Germany’s Viktoria Rebensburg celebrates during the winner’s ceremony of the FIS Alpine Women Skiing World Cup in Garmisch-Partenkirchen, southern Germany, on February 8, 2020. (Photo by Christof STACHE / AFP) (Photo by CHRISTOF STACHE/AFP via Getty Images)

AFP via Getty Images

Viktoria Rebensburg, the 2010 Olympic giant slalom champion from Germany, announced her retirement from Alpine skiing on Tuesday.

“Today is certainly not an easy day for me, as I have decided to end my career with immediate effect after 13 years,” was posted on her social media. “I made this decision with a heavy heart & after much consideration over the last few weeks.”

Rebensburg, a 30-year-old with 19 World Cup wins, said that, after an unspecified injury in the spring and two months of on-snow training, she wouldn’t be able to reach her absolute top level.

“From a very young age, it has always been my ambition & incentive to compete for success & to inspire you on the slopes,” she posted. “But now that I have the feeling that I can no longer live up to this, this is a very difficult but inevitable decision for me.”

Rebensburg suffered a fracture in one of her tibias on Feb. 9 in a World Cup super-G in Garmisch-Partenkirchen, about 40 miles west of her hometown in the Bavarian Alps.

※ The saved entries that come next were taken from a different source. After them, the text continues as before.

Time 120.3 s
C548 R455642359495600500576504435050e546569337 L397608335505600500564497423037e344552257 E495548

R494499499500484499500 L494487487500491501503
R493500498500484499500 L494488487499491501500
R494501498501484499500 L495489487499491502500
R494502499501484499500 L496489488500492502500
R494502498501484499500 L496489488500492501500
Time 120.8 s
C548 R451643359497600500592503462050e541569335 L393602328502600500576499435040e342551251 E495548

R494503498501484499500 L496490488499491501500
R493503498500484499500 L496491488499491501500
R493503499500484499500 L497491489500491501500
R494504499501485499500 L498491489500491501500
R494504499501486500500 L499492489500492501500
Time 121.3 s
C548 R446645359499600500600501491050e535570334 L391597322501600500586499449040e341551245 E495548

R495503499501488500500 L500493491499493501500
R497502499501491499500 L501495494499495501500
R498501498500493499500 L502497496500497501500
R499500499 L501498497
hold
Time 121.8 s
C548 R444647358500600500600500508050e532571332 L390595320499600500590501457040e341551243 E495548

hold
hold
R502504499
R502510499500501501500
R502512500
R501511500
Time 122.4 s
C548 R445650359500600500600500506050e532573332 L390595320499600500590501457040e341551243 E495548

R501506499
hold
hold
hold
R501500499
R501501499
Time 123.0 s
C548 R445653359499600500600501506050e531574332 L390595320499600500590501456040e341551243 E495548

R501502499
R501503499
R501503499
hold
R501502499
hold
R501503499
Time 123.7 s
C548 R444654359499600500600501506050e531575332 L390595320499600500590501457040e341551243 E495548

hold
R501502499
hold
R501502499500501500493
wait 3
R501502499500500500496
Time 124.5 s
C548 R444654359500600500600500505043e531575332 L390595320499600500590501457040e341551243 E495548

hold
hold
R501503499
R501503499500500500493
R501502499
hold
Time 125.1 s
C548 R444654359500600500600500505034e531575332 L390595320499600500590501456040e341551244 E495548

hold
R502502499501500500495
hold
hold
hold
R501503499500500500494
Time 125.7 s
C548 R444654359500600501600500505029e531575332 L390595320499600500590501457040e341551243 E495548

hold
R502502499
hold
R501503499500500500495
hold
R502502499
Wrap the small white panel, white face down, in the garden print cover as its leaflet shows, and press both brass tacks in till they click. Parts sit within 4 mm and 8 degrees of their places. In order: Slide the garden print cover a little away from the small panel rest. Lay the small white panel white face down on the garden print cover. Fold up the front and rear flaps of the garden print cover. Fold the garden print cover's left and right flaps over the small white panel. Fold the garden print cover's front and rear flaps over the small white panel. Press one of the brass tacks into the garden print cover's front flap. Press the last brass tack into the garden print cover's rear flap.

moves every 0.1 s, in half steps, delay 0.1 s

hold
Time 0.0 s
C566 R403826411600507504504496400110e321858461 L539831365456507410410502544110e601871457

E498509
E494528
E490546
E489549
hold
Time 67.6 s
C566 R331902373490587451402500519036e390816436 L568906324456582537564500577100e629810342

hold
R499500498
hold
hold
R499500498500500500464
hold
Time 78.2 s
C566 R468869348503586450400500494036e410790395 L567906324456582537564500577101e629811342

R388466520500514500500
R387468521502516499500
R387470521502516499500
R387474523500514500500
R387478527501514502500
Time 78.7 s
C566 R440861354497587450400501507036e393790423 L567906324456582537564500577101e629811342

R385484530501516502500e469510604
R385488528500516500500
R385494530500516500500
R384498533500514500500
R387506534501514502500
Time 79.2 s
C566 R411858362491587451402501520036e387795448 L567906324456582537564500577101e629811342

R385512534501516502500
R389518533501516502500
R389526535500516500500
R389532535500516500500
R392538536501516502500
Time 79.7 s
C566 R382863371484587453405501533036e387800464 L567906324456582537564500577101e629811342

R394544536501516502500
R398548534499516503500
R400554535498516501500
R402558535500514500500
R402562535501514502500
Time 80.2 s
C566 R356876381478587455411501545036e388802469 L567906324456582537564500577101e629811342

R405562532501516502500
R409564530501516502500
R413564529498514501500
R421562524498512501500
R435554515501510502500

The day before she won a World Cup downhill.

Rebensburg is the last 2010 Olympic women’s Alpine medalist to retire. Mikaela Shiffrin, who developed into a rival to Rebensburg in the GS, is the lone Olympic women’s champion from 2010 or 2014 still active.

Rebensburg won the Vancouver Olympic GS by .04 after Lindsey Vonn crashed out, Julia Mancuso was forced to take a re-run and a weather delay pushed the second run to the following day. Rebensburg notched her first World Cup podium two weeks before those Winter Games.

She also won world championships GS silver medals in 2015 and 2019 and three World Cup season titles in the discipline. Her best World Cup overall finish was third in 2016 and 2018.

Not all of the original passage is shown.